The drug in question is exenatide, an older GLP-1 receptor agonist in the same pharmacological family as semaglutide (Ozempic, Wegovy) and tirzepatide (Mounjaro, Zepbound). The trial enrolled thirty adults with diagnosed alcohol use disorder (AUD) and a body mass index of at least 30 kg/m². Investigators drew blood at baseline and at weeks 4, 12, 20, and 26, and measured phosphatidylethanol — known by its abbreviation PEth — a phospholipid that forms in red blood cells only in the presence of ethanol and that has become one of the more objective ways to track sustained drinking. Self-report is famously unreliable in this population; PEth is harder to talk your way around.

In a secondary analysis published in Alcohol, Clinical & Experimental Research, the authors report that PEth levels were significantly lower in the exenatide group than the placebo group at week 26, with a between-group difference of roughly −0.9 μmol/L (95% CI −1.6 to −0.1; p = 0.03). At every earlier sampling point — weeks 4, 12, and 20 — the gap was not statistically significant. The drinking-reduction signal, in other words, took about six months to surface in the blood.
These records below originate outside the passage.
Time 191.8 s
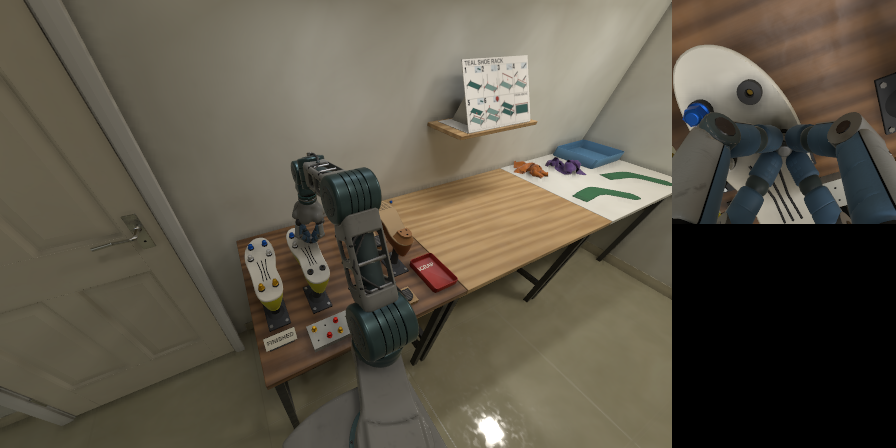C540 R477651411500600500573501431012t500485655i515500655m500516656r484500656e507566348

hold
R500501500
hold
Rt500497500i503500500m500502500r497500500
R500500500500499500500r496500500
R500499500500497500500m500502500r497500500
Most of the public conversation about GLP-1 drugs and alcohol is built on anecdote: people describe their cravings vanishing within weeks of starting injections. The biomarker data tell a slower story. In this trial, the difference between exenatide and placebo did not reach statistical significance until the final measurement, suggesting that whatever the mechanism — central reward signaling, gut–brain feedback, appetite circuitry that overlaps with reward — it may need time to translate into a measurable change in how much alcohol actually ends up in the bloodstream. A short trial, or a short personal experiment, could easily miss it.

The delay also reframes how to read the early enthusiasm. If the effect is real but slow, then the patients posting four-week testimonials are describing something other than what the trial captured. That something might be appetite-mediated, expectation-driven, or simply the early phase of a real pharmacological effect that takes months to consolidate. The honest answer, on this evidence, is that we cannot yet tell them apart.
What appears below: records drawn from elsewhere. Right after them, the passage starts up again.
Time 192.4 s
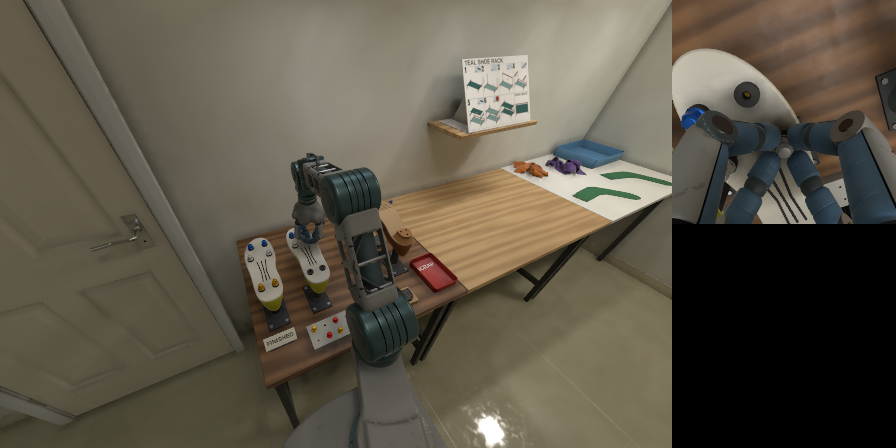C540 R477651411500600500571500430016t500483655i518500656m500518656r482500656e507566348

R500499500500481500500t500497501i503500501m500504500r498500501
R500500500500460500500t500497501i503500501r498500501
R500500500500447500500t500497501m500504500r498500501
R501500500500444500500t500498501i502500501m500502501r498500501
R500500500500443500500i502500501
Thirty patients is a small sample, and this was a secondary analysis — meaning the PEth question was layered onto a trial designed primarily around other outcomes. A single significant timepoint at the end of a six-month curve is a signal worth taking seriously, but it is not the kind of finding that closes a question. The cohort was specifically AUD patients with comorbid obesity; whether the same delayed reduction would appear in heavy drinkers of normal weight, or in people without a formal AUD diagnosis, is unknown. The drug tested was exenatide, not semaglutide or tirzepatide, and pharmacological cousins do not always behave identically in the brain.
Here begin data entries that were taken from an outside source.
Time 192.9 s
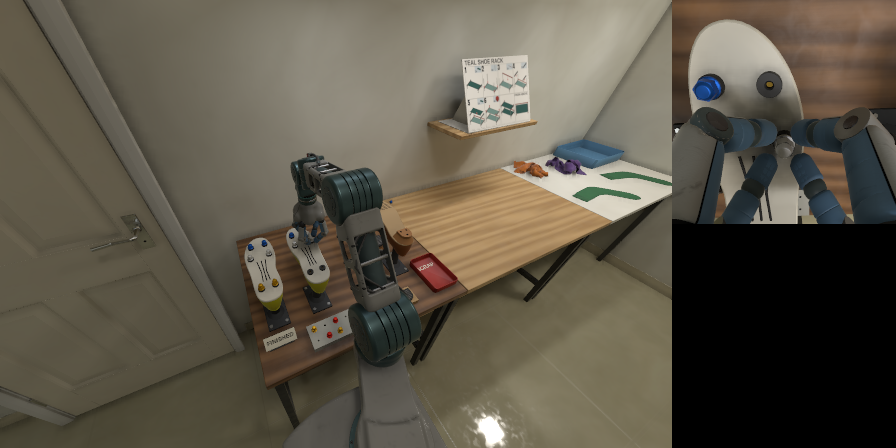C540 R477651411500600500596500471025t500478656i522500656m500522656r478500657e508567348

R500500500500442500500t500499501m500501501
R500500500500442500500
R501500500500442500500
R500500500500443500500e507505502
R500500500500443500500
The authors themselves frame the result as warranting further investigation, and note that a follow-up trial (NCT05895643) is already underway. That is the appropriate register. The published analysis establishes a plausible, biomarker-anchored signal in a defined population — not a green light for off-label prescribing or DIY experimentation.

For anyone watching this space because they hope a weekly injection might finally make a dent in a drinking problem, two things can be true at once. The biology is interesting, and the human evidence is genuinely early. A thirty-person secondary analysis, even a well-conducted one with an objective biomarker, does not establish GLP-1 receptor agonists as a treatment for alcohol use disorder. It establishes a hypothesis worth testing in larger, purpose-built trials — which is exactly what the field is now doing.

The practical translation is unglamorous. Anyone considering a GLP-1 drug for weight or metabolic reasons should have that conversation with a clinician on its own terms. Anyone considering one specifically to drink less should know that the best controlled evidence to date is a single small trial, a single significant timepoint, and a delay of roughly six months before the effect showed up. That is a moderate signal, not a settled answer.